At Lake Kenoza he parks at the city tennis courts and locks his wallet and their windbreakers in the car. They start slowly, running on a dirt road, in the open still, the sun warm on Hank's face: he looks at the large pond to his left. The purple loose-strife is gone now; in summer it grows bright purple among the reeds near the pond. The road curves around the pond, which is separated from the lake by a finger of tree-grown earth. As they leave the pond they enter the woods, the road sun-dappled now, deeply rutted, so he has to keep glancing down at it as he also watches the lake to his left; the road is close to it, just up the slope from its bank lapped by waves in the breeze; to his right the earth rises, thick with trees. He and Jack talk while they run.
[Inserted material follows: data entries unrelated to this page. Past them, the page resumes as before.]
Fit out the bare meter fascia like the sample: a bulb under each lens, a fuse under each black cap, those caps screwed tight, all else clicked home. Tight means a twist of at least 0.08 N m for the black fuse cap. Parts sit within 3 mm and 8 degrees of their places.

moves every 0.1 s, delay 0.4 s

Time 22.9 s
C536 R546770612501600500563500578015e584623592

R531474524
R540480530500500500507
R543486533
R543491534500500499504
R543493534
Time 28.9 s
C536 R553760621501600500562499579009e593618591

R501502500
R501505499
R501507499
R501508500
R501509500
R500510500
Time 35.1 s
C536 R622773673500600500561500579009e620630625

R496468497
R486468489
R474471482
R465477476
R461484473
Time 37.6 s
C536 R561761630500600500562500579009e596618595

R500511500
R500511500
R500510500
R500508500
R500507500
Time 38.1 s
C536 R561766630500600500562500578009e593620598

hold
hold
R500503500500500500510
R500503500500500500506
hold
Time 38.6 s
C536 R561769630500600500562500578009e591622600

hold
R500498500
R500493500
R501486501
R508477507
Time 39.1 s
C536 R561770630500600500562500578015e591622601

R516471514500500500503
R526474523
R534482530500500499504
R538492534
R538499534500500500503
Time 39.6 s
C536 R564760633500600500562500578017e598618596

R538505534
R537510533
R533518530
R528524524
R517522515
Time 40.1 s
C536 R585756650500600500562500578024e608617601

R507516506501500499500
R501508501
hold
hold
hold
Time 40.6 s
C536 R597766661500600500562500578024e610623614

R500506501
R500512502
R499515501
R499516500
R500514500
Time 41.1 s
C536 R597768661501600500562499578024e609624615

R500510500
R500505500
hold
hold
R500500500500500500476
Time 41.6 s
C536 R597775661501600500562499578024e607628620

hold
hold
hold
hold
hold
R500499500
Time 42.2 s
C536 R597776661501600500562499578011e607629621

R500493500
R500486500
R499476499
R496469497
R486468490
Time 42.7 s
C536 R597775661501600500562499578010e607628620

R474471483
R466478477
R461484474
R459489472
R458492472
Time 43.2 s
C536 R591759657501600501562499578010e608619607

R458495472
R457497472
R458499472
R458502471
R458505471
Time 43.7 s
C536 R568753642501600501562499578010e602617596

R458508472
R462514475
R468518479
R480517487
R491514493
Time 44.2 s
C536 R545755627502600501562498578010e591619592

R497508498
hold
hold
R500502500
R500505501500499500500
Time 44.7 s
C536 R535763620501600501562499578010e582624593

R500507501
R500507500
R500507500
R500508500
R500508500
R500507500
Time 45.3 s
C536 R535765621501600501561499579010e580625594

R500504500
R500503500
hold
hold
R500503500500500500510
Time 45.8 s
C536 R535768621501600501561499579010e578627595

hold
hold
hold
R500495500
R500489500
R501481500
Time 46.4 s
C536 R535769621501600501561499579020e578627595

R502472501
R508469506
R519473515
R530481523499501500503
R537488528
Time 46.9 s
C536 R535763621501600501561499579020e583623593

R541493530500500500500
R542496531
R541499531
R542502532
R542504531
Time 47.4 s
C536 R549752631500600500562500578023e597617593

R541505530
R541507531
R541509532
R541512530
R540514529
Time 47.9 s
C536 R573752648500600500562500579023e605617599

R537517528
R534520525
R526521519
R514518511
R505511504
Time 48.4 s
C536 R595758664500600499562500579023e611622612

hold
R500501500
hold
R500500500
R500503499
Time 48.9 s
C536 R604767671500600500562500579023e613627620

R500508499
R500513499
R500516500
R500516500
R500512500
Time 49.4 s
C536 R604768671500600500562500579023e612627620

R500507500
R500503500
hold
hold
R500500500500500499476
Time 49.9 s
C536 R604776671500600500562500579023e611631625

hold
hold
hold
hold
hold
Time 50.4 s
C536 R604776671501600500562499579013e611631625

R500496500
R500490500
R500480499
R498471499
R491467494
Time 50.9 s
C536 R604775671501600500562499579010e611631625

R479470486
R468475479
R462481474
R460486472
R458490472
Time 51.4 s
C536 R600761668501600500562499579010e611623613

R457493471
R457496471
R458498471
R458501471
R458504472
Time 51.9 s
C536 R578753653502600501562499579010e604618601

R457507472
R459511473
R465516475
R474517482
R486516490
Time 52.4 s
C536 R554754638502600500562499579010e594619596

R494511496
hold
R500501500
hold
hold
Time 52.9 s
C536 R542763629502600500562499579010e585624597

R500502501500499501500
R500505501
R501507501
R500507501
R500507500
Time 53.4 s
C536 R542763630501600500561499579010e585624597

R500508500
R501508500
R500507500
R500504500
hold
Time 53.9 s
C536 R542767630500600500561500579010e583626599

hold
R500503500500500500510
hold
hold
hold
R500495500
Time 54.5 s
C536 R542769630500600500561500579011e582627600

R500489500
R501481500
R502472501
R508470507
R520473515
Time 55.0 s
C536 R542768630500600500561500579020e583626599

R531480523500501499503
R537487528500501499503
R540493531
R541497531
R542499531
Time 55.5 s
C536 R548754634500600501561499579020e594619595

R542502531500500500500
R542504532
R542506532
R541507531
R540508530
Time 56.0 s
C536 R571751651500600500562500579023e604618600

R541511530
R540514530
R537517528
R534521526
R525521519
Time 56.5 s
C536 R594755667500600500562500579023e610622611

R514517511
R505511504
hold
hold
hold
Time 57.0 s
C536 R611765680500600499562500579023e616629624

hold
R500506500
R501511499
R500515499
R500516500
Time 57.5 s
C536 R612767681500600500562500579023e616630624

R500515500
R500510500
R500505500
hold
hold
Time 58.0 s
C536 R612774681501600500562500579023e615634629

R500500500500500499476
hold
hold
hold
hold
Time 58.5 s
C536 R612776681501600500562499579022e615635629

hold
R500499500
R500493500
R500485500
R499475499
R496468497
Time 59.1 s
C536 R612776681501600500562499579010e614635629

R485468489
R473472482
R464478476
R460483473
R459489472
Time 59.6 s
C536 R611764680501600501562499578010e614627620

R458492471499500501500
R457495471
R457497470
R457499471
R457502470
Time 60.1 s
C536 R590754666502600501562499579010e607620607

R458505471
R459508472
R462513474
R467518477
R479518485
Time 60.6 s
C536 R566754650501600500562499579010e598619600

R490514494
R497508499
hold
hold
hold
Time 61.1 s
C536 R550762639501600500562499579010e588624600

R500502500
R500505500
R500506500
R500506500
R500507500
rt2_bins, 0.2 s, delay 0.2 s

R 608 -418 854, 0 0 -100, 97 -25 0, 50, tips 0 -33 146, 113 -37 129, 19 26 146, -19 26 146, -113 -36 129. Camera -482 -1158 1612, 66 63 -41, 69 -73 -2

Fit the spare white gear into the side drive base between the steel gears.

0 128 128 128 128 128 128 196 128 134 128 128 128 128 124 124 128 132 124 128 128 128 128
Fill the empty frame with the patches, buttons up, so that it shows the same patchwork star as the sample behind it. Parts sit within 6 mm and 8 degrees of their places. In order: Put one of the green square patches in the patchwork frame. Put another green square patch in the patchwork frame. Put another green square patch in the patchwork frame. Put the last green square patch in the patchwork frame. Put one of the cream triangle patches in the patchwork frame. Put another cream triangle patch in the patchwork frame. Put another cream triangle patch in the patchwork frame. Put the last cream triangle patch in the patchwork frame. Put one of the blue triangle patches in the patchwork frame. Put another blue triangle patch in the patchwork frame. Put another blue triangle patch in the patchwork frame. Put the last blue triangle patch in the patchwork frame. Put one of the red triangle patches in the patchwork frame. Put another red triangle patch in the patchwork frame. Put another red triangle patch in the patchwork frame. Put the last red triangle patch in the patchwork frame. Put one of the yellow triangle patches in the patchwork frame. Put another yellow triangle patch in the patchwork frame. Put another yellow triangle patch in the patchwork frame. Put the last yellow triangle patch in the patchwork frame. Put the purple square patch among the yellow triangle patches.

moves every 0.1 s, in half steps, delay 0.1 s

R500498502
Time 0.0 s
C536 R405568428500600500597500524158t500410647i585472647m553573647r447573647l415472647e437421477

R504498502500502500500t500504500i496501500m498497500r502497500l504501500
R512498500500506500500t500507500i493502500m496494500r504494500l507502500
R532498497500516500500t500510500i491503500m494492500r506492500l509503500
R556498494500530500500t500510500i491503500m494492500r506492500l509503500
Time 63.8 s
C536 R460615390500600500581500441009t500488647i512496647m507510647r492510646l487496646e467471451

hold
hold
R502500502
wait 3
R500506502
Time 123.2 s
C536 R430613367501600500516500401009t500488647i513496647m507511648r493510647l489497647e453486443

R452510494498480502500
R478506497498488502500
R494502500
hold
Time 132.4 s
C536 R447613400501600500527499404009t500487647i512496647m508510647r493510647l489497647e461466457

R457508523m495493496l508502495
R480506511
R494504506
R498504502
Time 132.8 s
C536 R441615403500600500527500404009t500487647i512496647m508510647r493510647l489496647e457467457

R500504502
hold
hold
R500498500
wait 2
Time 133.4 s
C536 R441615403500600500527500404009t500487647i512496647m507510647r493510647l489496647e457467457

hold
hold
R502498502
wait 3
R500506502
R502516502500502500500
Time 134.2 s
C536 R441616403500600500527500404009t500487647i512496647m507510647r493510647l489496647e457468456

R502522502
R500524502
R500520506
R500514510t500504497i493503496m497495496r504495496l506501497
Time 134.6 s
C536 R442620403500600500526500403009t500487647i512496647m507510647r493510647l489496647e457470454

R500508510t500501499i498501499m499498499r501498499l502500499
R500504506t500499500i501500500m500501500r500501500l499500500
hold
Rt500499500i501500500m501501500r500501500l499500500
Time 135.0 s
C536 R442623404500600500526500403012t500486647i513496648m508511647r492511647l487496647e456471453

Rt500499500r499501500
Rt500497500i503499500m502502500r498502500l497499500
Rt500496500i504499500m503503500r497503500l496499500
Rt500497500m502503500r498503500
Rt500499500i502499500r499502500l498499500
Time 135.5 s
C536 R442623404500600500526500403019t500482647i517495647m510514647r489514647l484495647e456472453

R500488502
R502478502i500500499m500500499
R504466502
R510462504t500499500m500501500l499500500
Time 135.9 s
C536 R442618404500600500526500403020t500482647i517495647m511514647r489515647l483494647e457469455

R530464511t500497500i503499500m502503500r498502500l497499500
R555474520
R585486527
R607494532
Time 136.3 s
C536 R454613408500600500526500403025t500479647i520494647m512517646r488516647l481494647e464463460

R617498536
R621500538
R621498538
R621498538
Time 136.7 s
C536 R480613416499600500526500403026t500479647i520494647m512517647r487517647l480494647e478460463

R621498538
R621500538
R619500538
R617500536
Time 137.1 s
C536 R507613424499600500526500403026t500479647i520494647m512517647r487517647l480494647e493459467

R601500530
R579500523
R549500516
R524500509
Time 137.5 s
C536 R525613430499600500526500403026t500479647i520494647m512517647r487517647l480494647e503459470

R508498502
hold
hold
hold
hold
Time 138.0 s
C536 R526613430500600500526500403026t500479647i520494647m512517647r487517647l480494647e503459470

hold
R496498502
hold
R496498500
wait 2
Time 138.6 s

He wishes Lori ran. He has never had a woman who did. Edith started after their marriage ended. Running is the most intimate part of his friendship with Jack. Hank does not understand precisely why this is true. Perhaps it has something to do with the rhythm of their feet and breath. But there is more: it is, Hank thinks, setting free the flesh: as they approach the bend marking the second mile, the road staying by the lake and moving deeper into the woods which rise farther and farther to their right, he is no longer distracted by anything: he sees the lake and road and woods and Jack's swinging arms and reaching legs as he could never see them if he were simply walking, or standing still. It is this: even in lovemaking the body can become a voyeur of its own pleasure. But in the willful exertion of running, nothing can distract the flesh from itself.